Therefore, while you may purchase this unauthorised property, the principle of “caveat emptor” (buyer beware) applies and you will be responsible for any remedial works required to comply with the conditions of any enforcement by the local authority (to include reverting to the permitted use) or of any retention permission if granted.

Rory Langan is a trainee solicitor at P O’Connor & Son Solicitors, Swinford, Co Mayo

A lending institution will seek what is known as “good marketable title” and this includes compliance with planning permission. What this means for you as purchaser is that unless you are a cash buyer your solicitor will have to negotiate a “qualification on title” that is acceptable to the bank (basically the bank acknowledging the defect agreeing to proceed), whereby they reserve the right to withdraw loan approval if such qualification cannot be agreed.
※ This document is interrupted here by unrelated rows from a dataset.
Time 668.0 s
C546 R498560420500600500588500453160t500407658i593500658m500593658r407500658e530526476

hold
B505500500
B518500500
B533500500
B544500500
You must bear this in mind when it comes to selling the property as well, as depending on the financial climate of the day the lending institutions may not be so agreeable to offering such qualification to a potential buyer.

You will also be restricted from any further development of the property, even development that would be otherwise exempt under planning legislation. Any development whatsoever to an unauthorised development is deemed an unauthorised development, and as seven years will not have passed from any new development, it will be liable to planning enforcement.

There is also the question of rights and entitlement under other legislative codes which may be affected. For example, there is case law to suggest that benefits which normally apply under landlord/tenant legislation will not apply when dealing with an unauthorised development. Furthermore, if the property was to become the subject of a compulsory purchaser order in the future, you may not receive full compensation if the development is unauthorised.

Notwithstanding the above, the other factors you have specifically outlined will, in the main, not be impacted by the lack of planning permission. You will still be able to obtain insurance (subject to you disclosing the position to the insurance company), pay property tax, register with the RTB and pay your water charges whether it is an unauthorised development or not.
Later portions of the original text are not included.